Her heart made stronger, Hallie is channeling her gratitude into supporting cardiac research at the hospital. She's raised almost $4,500 so far.
Hallie's journey began in November 2015, when she visited Terry Amaral, MD, an orthopedic surgeon at Cohen Children's, who evaluated a discrepancy in the length of her arms. Dr. Amaral referred her to Joyce Fox, MD, a human genetics physician at the hospital, who identified a heart murmur and recommended Hallie also see Marion Rose, MD, a pediatric cardiologist.

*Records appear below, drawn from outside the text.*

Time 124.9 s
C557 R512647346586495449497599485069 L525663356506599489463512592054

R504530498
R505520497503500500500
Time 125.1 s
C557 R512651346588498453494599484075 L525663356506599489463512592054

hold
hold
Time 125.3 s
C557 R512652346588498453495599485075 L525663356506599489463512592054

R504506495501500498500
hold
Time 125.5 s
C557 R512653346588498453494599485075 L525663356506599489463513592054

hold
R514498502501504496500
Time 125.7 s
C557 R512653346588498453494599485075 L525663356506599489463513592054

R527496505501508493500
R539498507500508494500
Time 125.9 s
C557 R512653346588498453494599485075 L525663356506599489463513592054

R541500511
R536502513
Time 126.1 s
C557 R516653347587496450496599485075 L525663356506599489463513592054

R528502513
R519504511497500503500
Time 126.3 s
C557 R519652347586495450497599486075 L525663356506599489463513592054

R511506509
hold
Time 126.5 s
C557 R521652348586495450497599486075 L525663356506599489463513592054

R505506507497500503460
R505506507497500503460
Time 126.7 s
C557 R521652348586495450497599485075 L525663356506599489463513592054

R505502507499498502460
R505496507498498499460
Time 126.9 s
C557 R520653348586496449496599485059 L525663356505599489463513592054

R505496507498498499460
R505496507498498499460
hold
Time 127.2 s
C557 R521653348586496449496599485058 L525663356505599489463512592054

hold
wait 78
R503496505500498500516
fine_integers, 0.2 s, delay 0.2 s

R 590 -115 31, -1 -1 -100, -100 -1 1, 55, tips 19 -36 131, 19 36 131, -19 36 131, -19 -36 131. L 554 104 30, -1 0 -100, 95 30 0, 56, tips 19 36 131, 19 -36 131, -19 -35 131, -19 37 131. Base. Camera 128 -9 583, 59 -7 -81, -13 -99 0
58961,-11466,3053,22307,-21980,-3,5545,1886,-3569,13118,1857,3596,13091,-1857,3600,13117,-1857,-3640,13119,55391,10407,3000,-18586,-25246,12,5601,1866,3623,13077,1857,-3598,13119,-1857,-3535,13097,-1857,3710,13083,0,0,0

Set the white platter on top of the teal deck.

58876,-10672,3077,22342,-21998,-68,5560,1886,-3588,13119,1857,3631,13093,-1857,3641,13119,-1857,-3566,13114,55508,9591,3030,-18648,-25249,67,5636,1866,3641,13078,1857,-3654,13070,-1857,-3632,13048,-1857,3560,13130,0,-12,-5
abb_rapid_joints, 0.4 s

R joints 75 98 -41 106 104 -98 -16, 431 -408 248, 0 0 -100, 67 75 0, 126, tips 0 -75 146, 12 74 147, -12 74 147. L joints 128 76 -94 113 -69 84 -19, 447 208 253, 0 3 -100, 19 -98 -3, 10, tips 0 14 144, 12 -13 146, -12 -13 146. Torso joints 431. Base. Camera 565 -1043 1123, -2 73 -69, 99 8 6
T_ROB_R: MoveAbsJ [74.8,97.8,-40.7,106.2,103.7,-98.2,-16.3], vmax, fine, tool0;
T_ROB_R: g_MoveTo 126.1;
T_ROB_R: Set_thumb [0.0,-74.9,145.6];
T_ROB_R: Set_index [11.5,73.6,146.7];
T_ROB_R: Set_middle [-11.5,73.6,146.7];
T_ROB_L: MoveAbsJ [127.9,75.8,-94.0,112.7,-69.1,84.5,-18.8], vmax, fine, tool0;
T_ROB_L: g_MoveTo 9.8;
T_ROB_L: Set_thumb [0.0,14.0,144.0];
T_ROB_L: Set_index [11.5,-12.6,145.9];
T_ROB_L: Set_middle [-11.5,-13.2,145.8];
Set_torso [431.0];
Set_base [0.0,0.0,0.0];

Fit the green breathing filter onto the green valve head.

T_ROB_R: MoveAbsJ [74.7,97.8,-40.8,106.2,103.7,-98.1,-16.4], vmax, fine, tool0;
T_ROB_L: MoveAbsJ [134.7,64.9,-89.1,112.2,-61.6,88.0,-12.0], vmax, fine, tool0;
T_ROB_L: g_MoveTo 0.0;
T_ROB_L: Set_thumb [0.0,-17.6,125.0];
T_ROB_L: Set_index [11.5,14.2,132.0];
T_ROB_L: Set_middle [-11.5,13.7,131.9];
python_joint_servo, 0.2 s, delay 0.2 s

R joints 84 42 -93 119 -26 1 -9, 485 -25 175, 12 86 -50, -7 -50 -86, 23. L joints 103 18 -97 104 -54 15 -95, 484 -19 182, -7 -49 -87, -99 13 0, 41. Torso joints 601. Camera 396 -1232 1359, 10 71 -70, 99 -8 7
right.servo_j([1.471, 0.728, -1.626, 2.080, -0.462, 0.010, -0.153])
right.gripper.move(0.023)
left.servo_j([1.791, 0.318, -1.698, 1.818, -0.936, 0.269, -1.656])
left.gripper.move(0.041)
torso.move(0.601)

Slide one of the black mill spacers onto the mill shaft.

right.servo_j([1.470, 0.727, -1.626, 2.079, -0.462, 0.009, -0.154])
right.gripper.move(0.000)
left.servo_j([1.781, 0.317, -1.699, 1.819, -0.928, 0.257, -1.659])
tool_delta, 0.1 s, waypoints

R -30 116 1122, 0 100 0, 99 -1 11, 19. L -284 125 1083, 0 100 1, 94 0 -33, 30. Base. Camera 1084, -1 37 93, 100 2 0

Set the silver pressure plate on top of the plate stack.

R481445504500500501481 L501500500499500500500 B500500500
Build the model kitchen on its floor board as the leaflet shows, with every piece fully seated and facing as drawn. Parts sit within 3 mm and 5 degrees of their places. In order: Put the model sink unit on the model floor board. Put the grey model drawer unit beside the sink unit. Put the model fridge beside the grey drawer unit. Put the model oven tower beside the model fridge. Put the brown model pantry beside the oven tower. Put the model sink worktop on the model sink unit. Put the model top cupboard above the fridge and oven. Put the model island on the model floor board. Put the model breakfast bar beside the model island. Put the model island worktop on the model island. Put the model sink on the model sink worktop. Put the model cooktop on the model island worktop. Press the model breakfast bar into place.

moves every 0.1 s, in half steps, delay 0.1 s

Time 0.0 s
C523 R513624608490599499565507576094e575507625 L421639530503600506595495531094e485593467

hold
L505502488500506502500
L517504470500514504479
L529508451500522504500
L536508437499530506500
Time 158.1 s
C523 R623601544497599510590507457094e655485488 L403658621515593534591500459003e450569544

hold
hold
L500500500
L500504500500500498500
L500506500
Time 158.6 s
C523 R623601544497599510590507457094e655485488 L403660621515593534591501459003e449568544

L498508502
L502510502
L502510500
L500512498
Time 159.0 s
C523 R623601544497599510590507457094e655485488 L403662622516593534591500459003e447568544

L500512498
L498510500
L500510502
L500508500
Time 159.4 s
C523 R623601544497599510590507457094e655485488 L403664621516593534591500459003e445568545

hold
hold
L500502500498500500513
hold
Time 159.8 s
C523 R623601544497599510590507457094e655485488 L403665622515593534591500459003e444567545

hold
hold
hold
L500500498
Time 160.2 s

As a first step, Dr. Rose performed an echocardiogram that showed Hallie had a large atrial septal defect (ASD - essentially a hole in her heart) plus enlargement in the right side of the organ. Together, Drs. Rose and Fox diagnosed Hallie with Holt-Oram syndrome, a disorder that often causes heart defects and abnormal development in bones of the upper limbs.
Then, Dr. Rose shared Hallie's echocardiogram results with Dipak Kholwadwala, MD, a pediatric interventional cardiologist. Hallie was a candidate for a transcatheter device procedure, which is much less invasive than open-heart surgery. Specialists can now close most ASDs with transcatheter devices, according to Dr. Kholwadwala, who added: "It's very gratifying to see a child undergo that procedure and not need open-heart surgery."
Dr. Kholwadwala deployed the devices (Hallie needed two) via a catheter threaded through a vein in Hallie's leg, up through her circulatory system to the heart defect. During the following months, Hallie's heart tissue surrounded the implants and closed the defect.